The “set users up for success” framing is right, but I’d reinterpret it: success at the entry point is getting started — recording valid, shareable data with as little structural friction as possible. The model’s depth is available for the second step, not the first.
@jeandavidt — your point about reusability for external users is well taken; I’d want to make sure the lightest minimum still produces data that downstream users can join to. But I’m worried we may be conflating “rich enough to be reusable” with “rich enough to support every imaginable downstream use case from day one.” If a user’s first dataset can be shared and joined on site, sample, measure, value, unit, and collection date, that’s already a real win. geoEPSG and fraction can be added when the use case calls for them.
I think Doug is drawing the right line (getting started vs supporting any use case). But I’d say the minimum fields also have to do with minimizing the risk that data is wrongly interpreted, and interpretation can be much harder for different classes of users. For lab workers or program coordinators, things like fraction and compartment are probably standardized across campaigns/labs and taken as redundant information. For downstream dataset users that had no interaction with the data collection process, it wouldn’t be as obvious.
So, it boils down to what use cases should be considered minimal.

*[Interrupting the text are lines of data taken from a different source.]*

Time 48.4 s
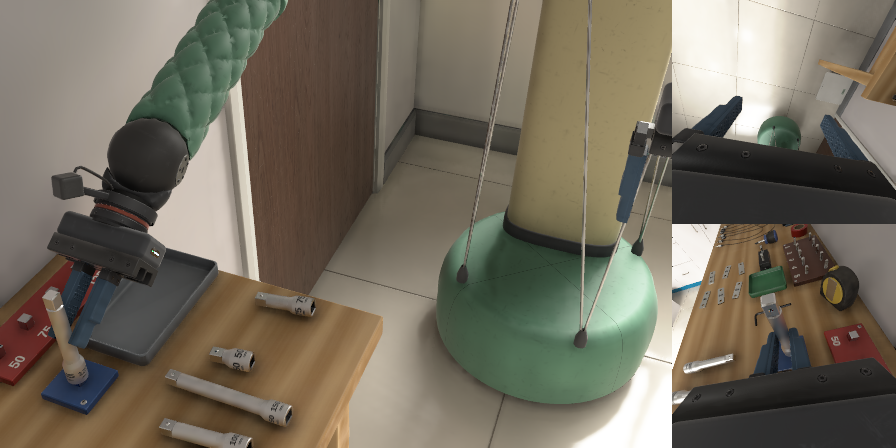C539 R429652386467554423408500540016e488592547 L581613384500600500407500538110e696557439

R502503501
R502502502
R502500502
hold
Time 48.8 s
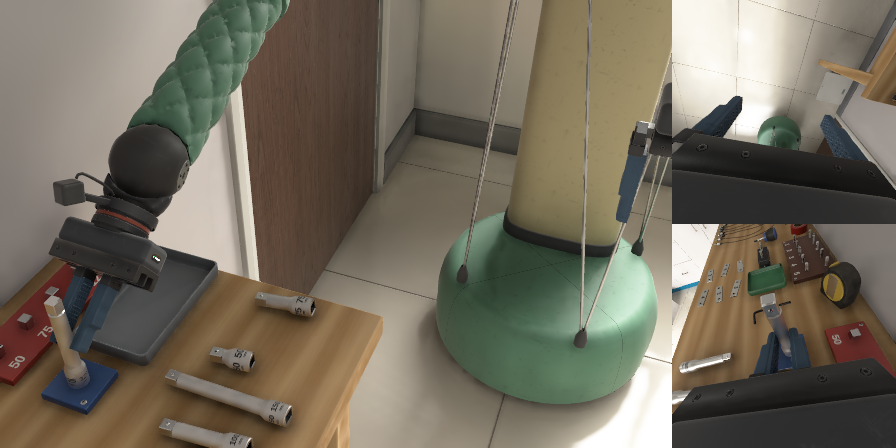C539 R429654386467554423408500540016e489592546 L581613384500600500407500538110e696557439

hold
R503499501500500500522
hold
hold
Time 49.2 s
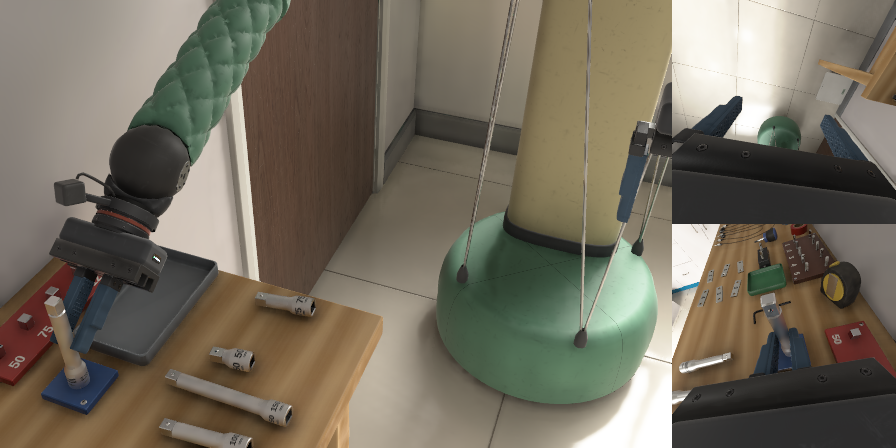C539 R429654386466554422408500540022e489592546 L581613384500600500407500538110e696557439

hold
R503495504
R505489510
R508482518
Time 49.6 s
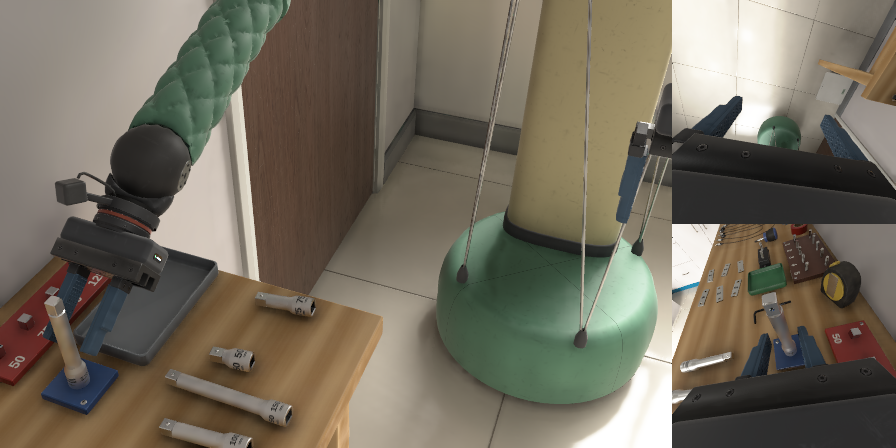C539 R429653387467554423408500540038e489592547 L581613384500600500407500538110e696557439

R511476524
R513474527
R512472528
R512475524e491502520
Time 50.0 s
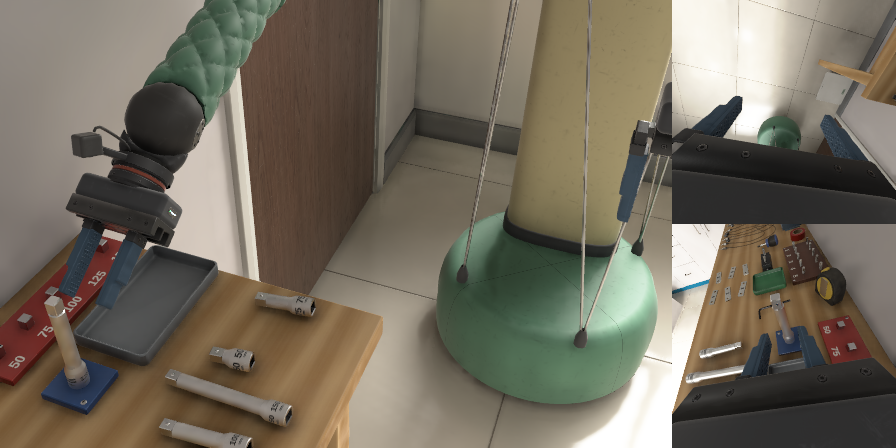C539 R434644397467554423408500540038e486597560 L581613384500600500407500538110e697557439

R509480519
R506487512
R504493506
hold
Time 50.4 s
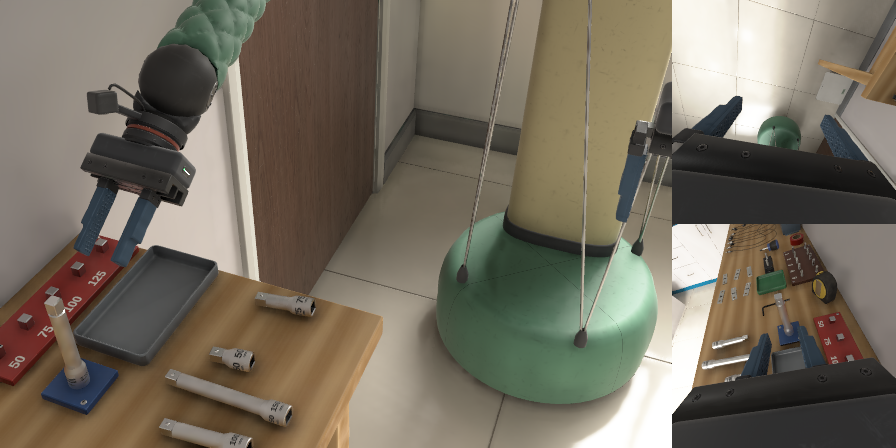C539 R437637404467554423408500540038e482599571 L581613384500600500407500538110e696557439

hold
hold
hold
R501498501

I think supporting surveillance campaigns across a jurisdiction is a very reasonable minimal use case, in which case geoEPSG, fraction and compartment could all be dropped. But maybe we can toy around with the idea of metadata completeness “tiers” (think bronze, silver and gold) that certify the datasets for more advanced use cases (inter-jurisdiction sharing, open access publishing, etc)?
I also agree with the idea that the wide format should be the entry point for new users. I also really like the idea of domain-specific minimums since what counts as “obvious” or “important” context clearly varies by domain.
A lot of salient points being made here, and I think a “tiered” set of minimal templates and/or domain specific minimums are good ones.
Before continuing on to flesh that out, I will say that sure, maybe compartment and fraction aren’t necessary. And in the wide template, they’re built into the measure field, so they could (in theory) be specified ahead of time and omitted from reporting, while still maintaining that information for future use and interpretation.
It sounds like we’re trying to boil things down to the real minimal essence, but beyond that, how are we conceiving of the tiers/domains? A minimum, modest, and moderate for the domains of lab, public health, and engineers? Interested to hear more along these perspective lines, and then I’ll mock up some new minimum templates along these lines.